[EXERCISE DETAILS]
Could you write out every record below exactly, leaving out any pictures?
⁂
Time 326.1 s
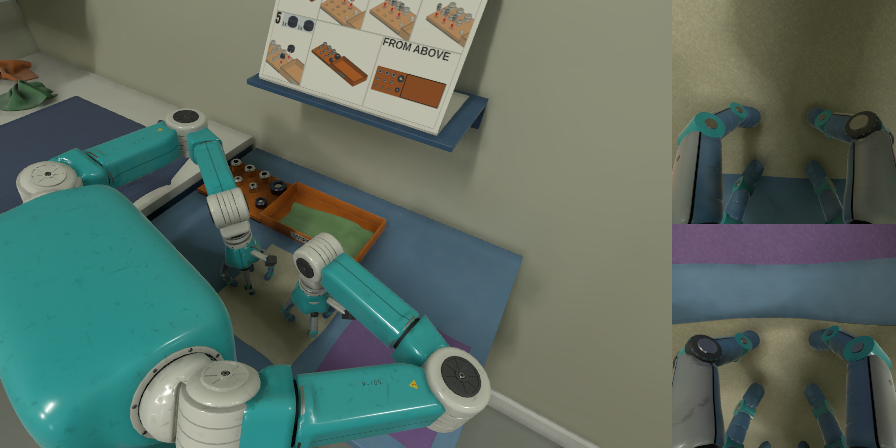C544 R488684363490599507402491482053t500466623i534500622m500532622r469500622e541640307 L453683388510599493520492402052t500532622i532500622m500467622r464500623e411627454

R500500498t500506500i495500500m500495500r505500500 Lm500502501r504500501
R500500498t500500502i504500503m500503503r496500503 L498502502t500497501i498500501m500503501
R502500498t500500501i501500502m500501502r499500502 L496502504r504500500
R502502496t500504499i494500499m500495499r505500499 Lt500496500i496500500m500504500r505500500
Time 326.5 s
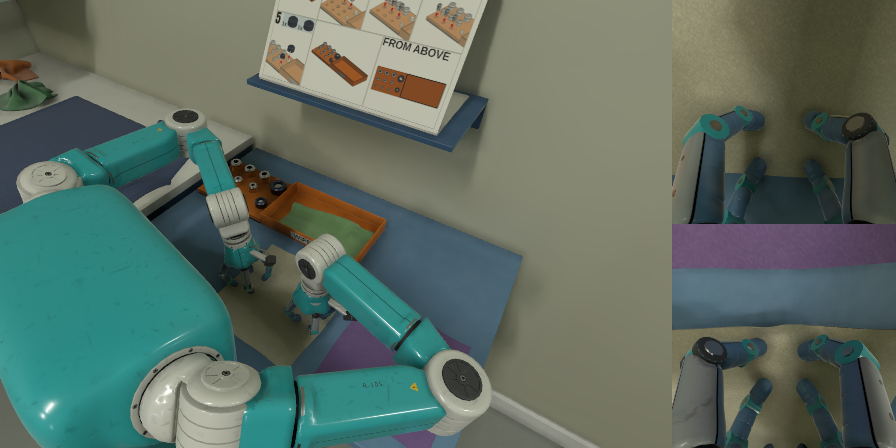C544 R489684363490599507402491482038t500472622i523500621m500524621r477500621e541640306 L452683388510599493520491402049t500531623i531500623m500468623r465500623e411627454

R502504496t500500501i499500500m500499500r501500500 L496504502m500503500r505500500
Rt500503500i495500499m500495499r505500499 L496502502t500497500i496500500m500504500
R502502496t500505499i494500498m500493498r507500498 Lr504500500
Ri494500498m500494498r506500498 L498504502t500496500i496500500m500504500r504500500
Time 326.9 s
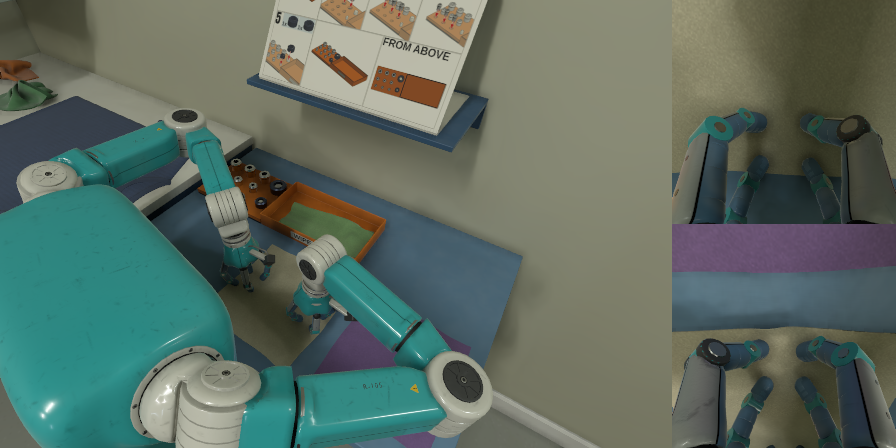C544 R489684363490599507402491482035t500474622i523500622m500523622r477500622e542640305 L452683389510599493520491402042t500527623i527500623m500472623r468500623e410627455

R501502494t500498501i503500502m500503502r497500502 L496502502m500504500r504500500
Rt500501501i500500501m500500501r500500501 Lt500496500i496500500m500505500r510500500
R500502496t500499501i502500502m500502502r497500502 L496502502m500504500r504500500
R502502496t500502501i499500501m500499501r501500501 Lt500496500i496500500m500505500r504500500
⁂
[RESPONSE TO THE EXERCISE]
Time 326.1 s
C544 R488684363490599507402491482053t500466623i534500622m500532622r469500622e541640307 L453683388510599493520492402052t500532622i532500622m500467622r464500623e411627454

R500500498t500506500i495500500m500495500r505500500 Lm500502501r504500501
R500500498t500500502i504500503m500503503r496500503 L498502502t500497501i498500501m500503501
R502500498t500500501i501500502m500501502r499500502 L496502504r504500500
R502502496t500504499i494500499m500495499r505500499 Lt500496500i496500500m500504500r505500500
Time 326.5 s
C544 R489684363490599507402491482038t500472622i523500621m500524621r477500621e541640306 L452683388510599493520491402049t500531623i531500623m500468623r465500623e411627454

R502504496t500500501i499500500m500499500r501500500 L496504502m500503500r505500500
Rt500503500i495500499m500495499r505500499 L496502502t500497500i496500500m500504500
R502502496t500505499i494500498m500493498r507500498 Lr504500500
Ri494500498m500494498r506500498 L498504502t500496500i496500500m500504500r504500500
Time 326.9 s
C544 R489684363490599507402491482035t500474622i523500622m500523622r477500622e542640305 L452683389510599493520491402042t500527623i527500623m500472623r468500623e410627455

R501502494t500498501i503500502m500503502r497500502 L496502502m500504500r504500500
Rt500501501i500500501m500500501r500500501 Lt500496500i496500500m500505500r510500500
R500502496t500499501i502500502m500502502r497500502 L496502502m500504500r504500500
R502502496t500502501i499500501m500499501r501500501 Lt500496500i496500500m500505500r504500500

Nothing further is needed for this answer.